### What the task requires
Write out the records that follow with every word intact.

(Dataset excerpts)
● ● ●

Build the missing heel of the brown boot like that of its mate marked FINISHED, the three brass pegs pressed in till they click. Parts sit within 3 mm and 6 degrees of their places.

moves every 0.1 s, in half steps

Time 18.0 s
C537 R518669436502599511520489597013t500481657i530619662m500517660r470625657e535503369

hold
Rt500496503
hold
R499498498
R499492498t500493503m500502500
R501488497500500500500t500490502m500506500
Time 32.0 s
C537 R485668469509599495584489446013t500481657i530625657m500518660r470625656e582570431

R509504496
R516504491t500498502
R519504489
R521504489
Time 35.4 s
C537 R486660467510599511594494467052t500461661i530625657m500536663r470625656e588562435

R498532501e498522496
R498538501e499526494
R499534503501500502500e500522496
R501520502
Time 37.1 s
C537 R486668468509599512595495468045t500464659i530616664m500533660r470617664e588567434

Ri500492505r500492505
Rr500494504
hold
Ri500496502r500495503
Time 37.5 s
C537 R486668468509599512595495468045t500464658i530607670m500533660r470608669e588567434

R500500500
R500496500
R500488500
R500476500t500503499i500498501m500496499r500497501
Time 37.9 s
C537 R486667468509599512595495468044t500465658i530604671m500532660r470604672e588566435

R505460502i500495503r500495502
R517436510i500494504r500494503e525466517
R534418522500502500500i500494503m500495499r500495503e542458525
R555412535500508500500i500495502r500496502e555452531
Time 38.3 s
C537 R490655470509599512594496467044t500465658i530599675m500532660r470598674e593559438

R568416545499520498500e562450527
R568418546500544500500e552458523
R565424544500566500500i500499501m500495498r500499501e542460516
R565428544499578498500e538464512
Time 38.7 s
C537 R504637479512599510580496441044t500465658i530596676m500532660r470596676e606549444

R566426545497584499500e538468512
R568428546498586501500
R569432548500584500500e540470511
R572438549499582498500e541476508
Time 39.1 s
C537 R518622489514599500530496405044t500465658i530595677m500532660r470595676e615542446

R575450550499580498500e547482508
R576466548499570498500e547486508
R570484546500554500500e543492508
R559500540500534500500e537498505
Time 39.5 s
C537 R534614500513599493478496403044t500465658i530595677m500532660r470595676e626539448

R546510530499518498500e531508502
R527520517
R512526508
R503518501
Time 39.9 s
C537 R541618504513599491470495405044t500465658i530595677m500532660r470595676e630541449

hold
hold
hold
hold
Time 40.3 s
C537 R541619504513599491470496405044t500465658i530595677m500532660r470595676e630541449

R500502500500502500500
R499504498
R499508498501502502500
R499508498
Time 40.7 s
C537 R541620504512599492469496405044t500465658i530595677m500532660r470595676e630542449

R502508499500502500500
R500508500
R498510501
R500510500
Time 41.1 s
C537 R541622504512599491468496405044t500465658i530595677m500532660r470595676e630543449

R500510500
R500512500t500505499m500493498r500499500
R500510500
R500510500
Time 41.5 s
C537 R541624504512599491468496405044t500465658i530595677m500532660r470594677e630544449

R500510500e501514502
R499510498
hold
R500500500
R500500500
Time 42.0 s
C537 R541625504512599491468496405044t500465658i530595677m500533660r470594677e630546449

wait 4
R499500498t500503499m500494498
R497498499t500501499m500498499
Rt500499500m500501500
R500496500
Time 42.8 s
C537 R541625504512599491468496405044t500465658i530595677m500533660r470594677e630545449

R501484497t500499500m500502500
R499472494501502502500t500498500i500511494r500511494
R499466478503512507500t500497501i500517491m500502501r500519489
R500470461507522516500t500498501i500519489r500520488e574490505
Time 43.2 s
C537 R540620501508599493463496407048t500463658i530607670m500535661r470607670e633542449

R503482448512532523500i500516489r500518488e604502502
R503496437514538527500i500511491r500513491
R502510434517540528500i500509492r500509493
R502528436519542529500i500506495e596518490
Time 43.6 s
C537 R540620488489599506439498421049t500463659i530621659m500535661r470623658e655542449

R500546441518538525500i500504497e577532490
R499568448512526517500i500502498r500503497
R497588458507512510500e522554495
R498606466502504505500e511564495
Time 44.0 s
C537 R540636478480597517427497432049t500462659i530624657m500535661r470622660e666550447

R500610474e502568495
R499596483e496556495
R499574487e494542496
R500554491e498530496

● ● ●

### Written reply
Build the missing heel of the brown boot like that of its mate marked FINISHED, the three brass pegs pressed in till they click. Parts sit within 3 mm and 6 degrees of their places.

moves every 0.1 s, in half steps

Time 18.0 s
C537 R518669436502599511520489597013t500481657i530619662m500517660r470625657e535503369

hold
Rt500496503
hold
R499498498
R499492498t500493503m500502500
R501488497500500500500t500490502m500506500
Time 32.0 s
C537 R485668469509599495584489446013t500481657i530625657m500518660r470625656e582570431

R509504496
R516504491t500498502
R519504489
R521504489
Time 35.4 s
C537 R486660467510599511594494467052t500461661i530625657m500536663r470625656e588562435

R498532501e498522496
R498538501e499526494
R499534503501500502500e500522496
R501520502
Time 37.1 s
C537 R486668468509599512595495468045t500464659i530616664m500533660r470617664e588567434

Ri500492505r500492505
Rr500494504
hold
Ri500496502r500495503
Time 37.5 s
C537 R486668468509599512595495468045t500464658i530607670m500533660r470608669e588567434

R500500500
R500496500
R500488500
R500476500t500503499i500498501m500496499r500497501
Time 37.9 s
C537 R486667468509599512595495468044t500465658i530604671m500532660r470604672e588566435

R505460502i500495503r500495502
R517436510i500494504r500494503e525466517
R534418522500502500500i500494503m500495499r500495503e542458525
R555412535500508500500i500495502r500496502e555452531
Time 38.3 s
C537 R490655470509599512594496467044t500465658i530599675m500532660r470598674e593559438

R568416545499520498500e562450527
R568418546500544500500e552458523
R565424544500566500500i500499501m500495498r500499501e542460516
R565428544499578498500e538464512
Time 38.7 s
C537 R504637479512599510580496441044t500465658i530596676m500532660r470596676e606549444

R566426545497584499500e538468512
R568428546498586501500
R569432548500584500500e540470511
R572438549499582498500e541476508
Time 39.1 s
C537 R518622489514599500530496405044t500465658i530595677m500532660r470595676e615542446

R575450550499580498500e547482508
R576466548499570498500e547486508
R570484546500554500500e543492508
R559500540500534500500e537498505
Time 39.5 s
C537 R534614500513599493478496403044t500465658i530595677m500532660r470595676e626539448

R546510530499518498500e531508502
R527520517
R512526508
R503518501
Time 39.9 s
C537 R541618504513599491470495405044t500465658i530595677m500532660r470595676e630541449

hold
hold
hold
hold
Time 40.3 s
C537 R541619504513599491470496405044t500465658i530595677m500532660r470595676e630541449

R500502500500502500500
R499504498
R499508498501502502500
R499508498
Time 40.7 s
C537 R541620504512599492469496405044t500465658i530595677m500532660r470595676e630542449

R502508499500502500500
R500508500
R498510501
R500510500
Time 41.1 s
C537 R541622504512599491468496405044t500465658i530595677m500532660r470595676e630543449

R500510500
R500512500t500505499m500493498r500499500
R500510500
R500510500
Time 41.5 s
C537 R541624504512599491468496405044t500465658i530595677m500532660r470594677e630544449

R500510500e501514502
R499510498
hold
R500500500
R500500500
Time 42.0 s
C537 R541625504512599491468496405044t500465658i530595677m500533660r470594677e630546449

wait 4
R499500498t500503499m500494498
R497498499t500501499m500498499
Rt500499500m500501500
R500496500
Time 42.8 s
C537 R541625504512599491468496405044t500465658i530595677m500533660r470594677e630545449

R501484497t500499500m500502500
R499472494501502502500t500498500i500511494r500511494
R499466478503512507500t500497501i500517491m500502501r500519489
R500470461507522516500t500498501i500519489r500520488e574490505
Time 43.2 s
C537 R540620501508599493463496407048t500463658i530607670m500535661r470607670e633542449

R503482448512532523500i500516489r500518488e604502502
R503496437514538527500i500511491r500513491
R502510434517540528500i500509492r500509493
R502528436519542529500i500506495e596518490
Time 43.6 s
C537 R540620488489599506439498421049t500463659i530621659m500535661r470623658e655542449

R500546441518538525500i500504497e577532490
R499568448512526517500i500502498r500503497
R497588458507512510500e522554495
R498606466502504505500e511564495
Time 44.0 s
C537 R540636478480597517427497432049t500462659i530624657m500535661r470622660e666550447

R500610474e502568495
R499596483e496556495
R499574487e494542496
R500554491e498530496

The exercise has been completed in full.